3. A double-clad optical fiber according to claim 1, in which the inner cladding member has a heptagonal cross-section.

4. A double-clad optical fiber according to claim 1, in which the core member has a circular cross-section.

5. A double-clad optical fiber according to claim 1, in which the core member has an elliptical cross-section.

6. A double-clad optical fiber according to claim 1, in which the core member is located in the center of the fiber.

7. A double-clad optical fiber according to claim 1, in which the core member is located off-center in the fiber.

8. A double-clad optical fiber according to claim 1, further comprising stress field portions within the inner cladding.

9. A double-clad optical fiber according to claim 8, in which the stress field portions consist of a plurality of stress rods.

10. A double-clad optical fiber according to claim 8, in which the stress field portions consist of a plurality of bow tie type elements.

11. A double-clad optical fiber according to claim 1, in which the core member has a dual core structure with an inner core portion and an outer core portion surrounding the inner core portion.

12. A double-clad optical fiber according to claim 11, in which the inner core portion is undoped and the outer core portion is doped with rare earth elements.

13. A double-clad optical fiber according to claim 11, in which the outer core portion is undoped and the inner core portion is doped with rare earth elements.

14. A double-clad optical fiber according to claim 12, in which the outer core portion is photosensitive and a Bragg grating is inscribed thereon.

15. A double-clad optical fiber according to claim 1, in which the inner cladding member is made of pure silica or doped silica and has a lower index of refraction than the core member.

16. A double-clad optical fiber according to claim 15, in which the outer cladding is made of a polymer material and has a lower index of refraction than the inner cladding member.

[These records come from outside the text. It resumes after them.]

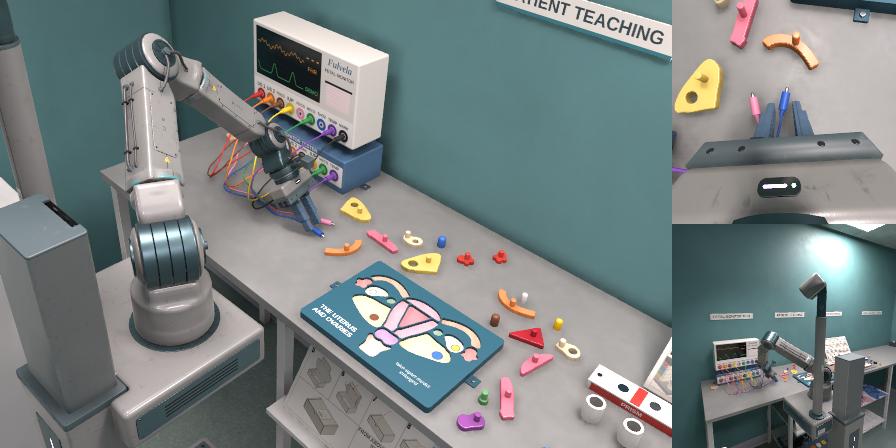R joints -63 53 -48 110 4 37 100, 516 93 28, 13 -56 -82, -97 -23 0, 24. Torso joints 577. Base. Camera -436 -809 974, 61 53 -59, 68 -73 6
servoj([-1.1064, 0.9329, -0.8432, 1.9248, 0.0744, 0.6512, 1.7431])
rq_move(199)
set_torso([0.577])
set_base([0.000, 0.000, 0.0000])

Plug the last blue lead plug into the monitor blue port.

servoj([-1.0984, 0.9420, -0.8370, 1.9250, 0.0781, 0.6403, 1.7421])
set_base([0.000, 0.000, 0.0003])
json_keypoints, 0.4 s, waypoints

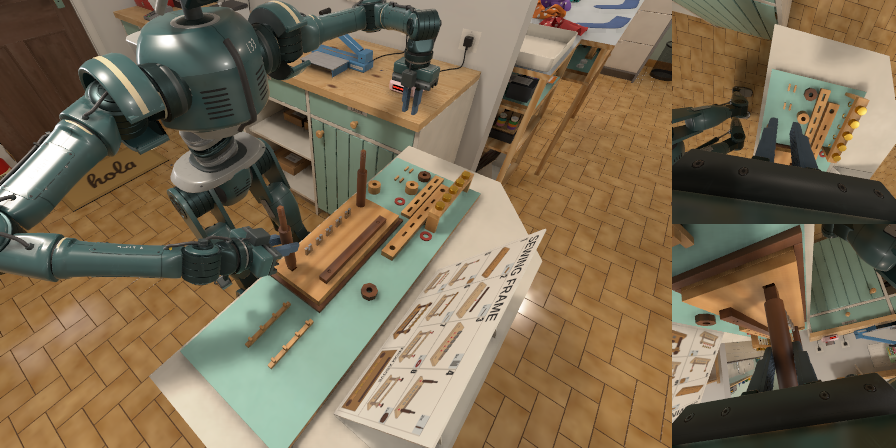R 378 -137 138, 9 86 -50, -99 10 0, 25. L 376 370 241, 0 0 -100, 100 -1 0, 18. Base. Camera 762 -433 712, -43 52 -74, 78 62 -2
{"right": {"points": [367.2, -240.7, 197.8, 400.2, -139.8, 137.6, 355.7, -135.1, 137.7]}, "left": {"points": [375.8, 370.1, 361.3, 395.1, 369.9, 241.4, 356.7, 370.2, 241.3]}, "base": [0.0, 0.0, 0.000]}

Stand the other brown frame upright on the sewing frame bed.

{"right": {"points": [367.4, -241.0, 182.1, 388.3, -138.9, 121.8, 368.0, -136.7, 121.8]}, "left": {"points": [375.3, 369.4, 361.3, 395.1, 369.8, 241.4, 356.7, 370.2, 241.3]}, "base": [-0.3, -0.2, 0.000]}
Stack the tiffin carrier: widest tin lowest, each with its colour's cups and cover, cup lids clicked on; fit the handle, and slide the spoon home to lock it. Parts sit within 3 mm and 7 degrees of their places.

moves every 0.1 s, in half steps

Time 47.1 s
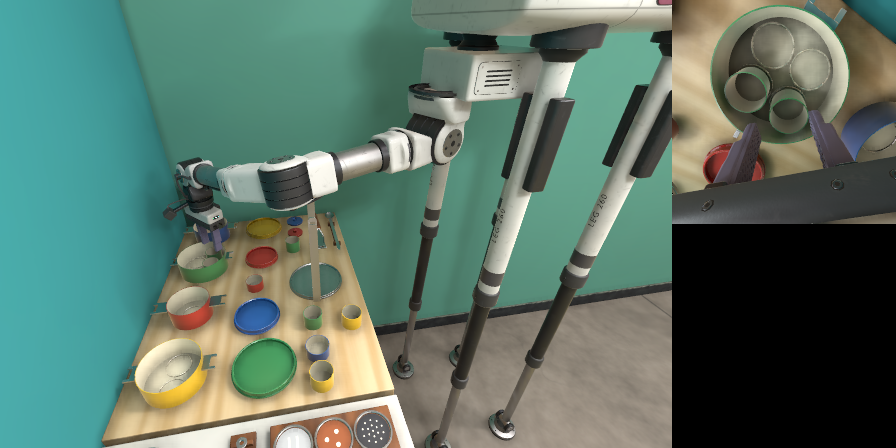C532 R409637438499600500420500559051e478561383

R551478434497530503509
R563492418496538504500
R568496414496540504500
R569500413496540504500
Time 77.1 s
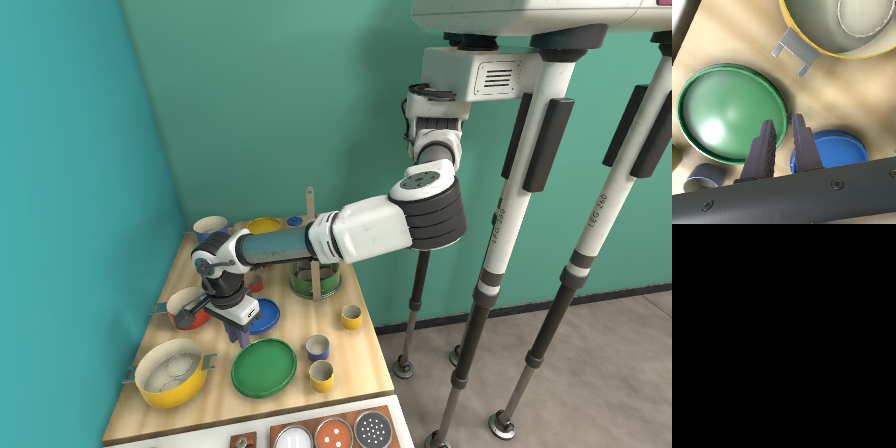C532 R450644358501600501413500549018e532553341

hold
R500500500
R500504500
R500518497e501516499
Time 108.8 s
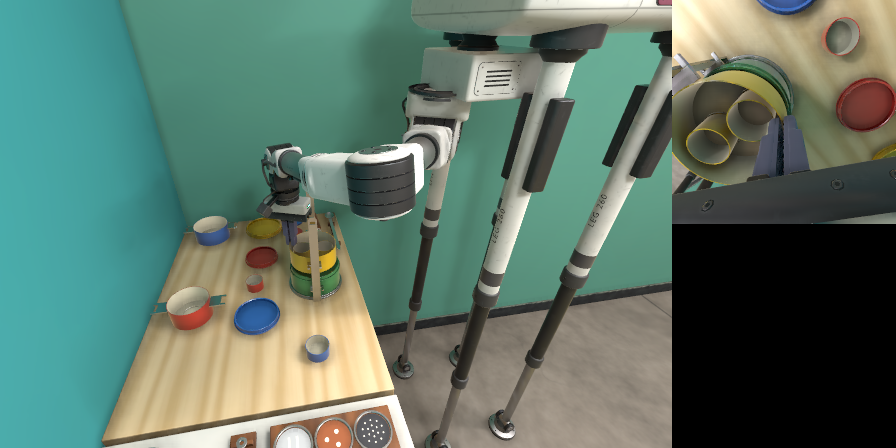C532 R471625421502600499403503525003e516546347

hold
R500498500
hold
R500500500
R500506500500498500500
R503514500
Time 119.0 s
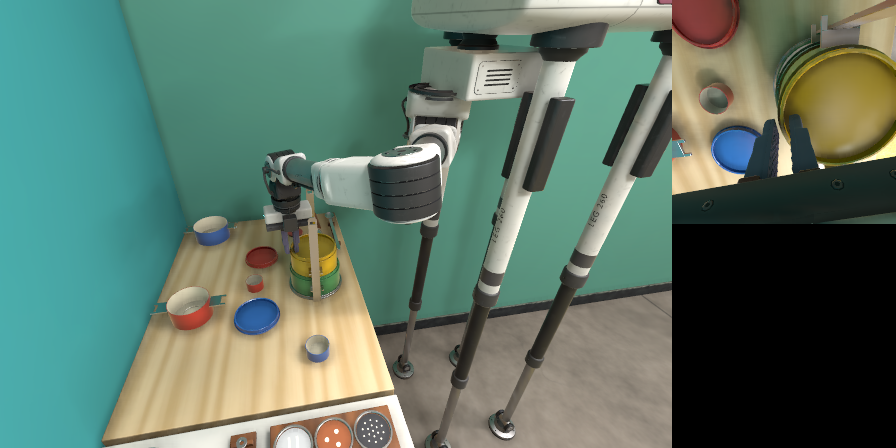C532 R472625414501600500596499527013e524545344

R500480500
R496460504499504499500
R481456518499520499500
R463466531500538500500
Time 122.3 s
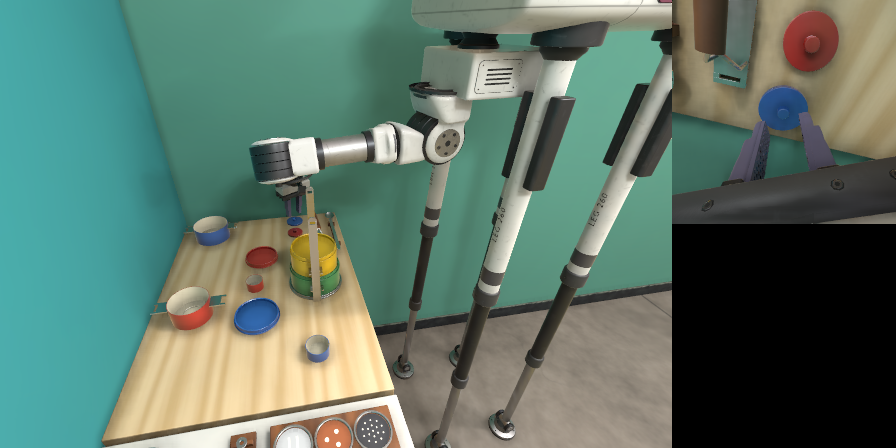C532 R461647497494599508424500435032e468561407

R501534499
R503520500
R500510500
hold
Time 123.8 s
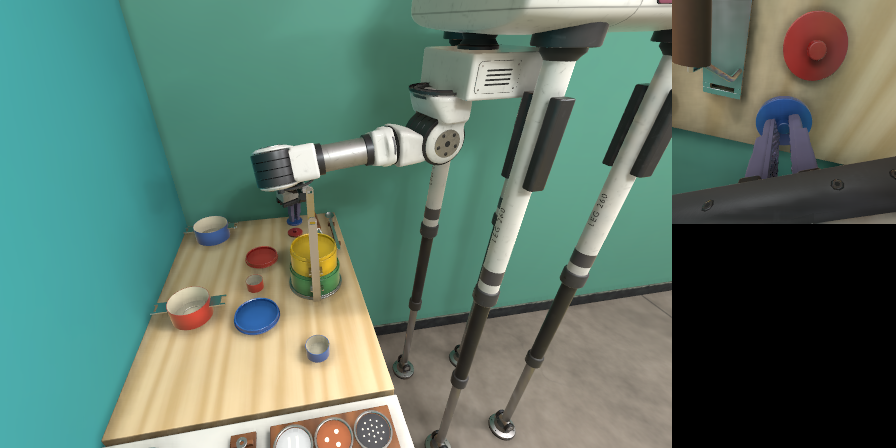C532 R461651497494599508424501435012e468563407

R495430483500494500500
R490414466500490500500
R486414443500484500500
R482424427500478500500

17. A double-clad optical fiber comprising:

(a) a core member made of silica doped with at least one rare earth element providing an optical gain;

(b) an inner cladding member surrounding the core member and having an index of refraction lower than that of the core member, said inner cladding member also having a pentagonal or heptagonal cross-section; and

(c) an outer cladding surrounding the inner cladding member, said outer cladding being made of a polymer material and having an index of refraction lower than that of the inner cladding member.

18. A double-clad optical fiber according to claim 17, in which the core member is located at the center or off-center of the fiber.

19. A double-clad optical fiber according to claim 17, in which the core member has a dual structure with an inner core portion and an outer core portion surrounding the inner core portion.

20. A double-clad optical fiber according to claim 17, further comprising stress field portions within the inner cladding.